Lors du forum d’investissement de Lider ‘Lider invest – ouest’ qui s’est tenu la semaine dernière à Pula, le consultant Boris Teški d’Instar a parlé de la manière de créer un environnement propice aux investissements, en partant de la thèse selon laquelle la compétitivité d’un pays affecte directement les investissements, en particulier les investissements ‘greenfield’ tant des investisseurs nationaux qu’étrangers.
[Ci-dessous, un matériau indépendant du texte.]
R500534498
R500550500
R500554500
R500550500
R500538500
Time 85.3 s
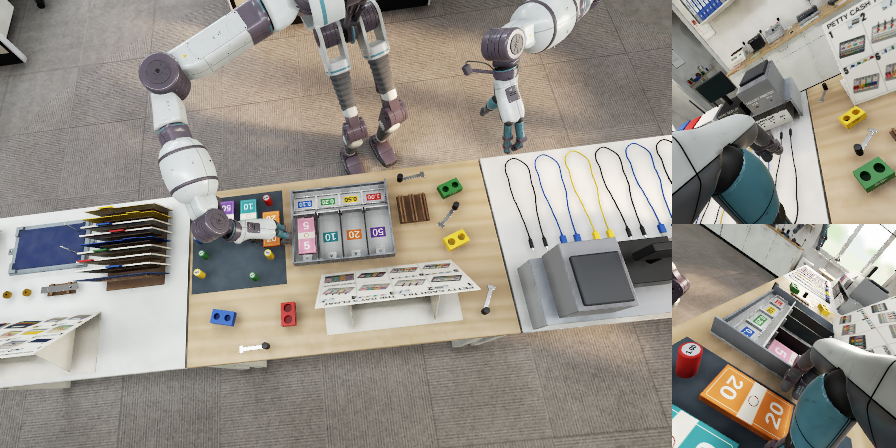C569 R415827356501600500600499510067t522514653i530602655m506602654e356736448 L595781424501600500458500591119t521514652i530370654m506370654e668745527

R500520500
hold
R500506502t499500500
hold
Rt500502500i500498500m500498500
Il a particulièrement averti que la Croatie, malgré des progrès dans le classement de la compétitivité, est toujours en bas de la colonne dans certains indicateurs clés parmi 65 pays : transfert de connaissances (59e position), main-d’œuvre qualifiée étrangère (59e), agilité des affaires (58e), expérience internationale (57e), attitudes envers la mondialisation (57e), et développement et application de nouvelles technologies (56e), ce qui entraîne que les pays voisins continuent d’attirer plus d’investissements étrangers que la Croatie.
Il a spécifiquement attiré l’attention sur la contribution des investissements bruts à la croissance du PIB d’un modeste 1,2 pour cent avec une structure très défavorable en faveur des investissements dans la construction.
Teški a également mentionné un nouveau paradigme d’investissements dans l’ère post-COVID et de nouvelles circonstances géostratégiques. Cela concerne particulièrement les critères d’évaluation des investisseurs (origine, investissement à long terme, stratégie de l’investisseur), ainsi que la définition des secteurs et des lieux pour les investissements, comme le fait l’Irlande.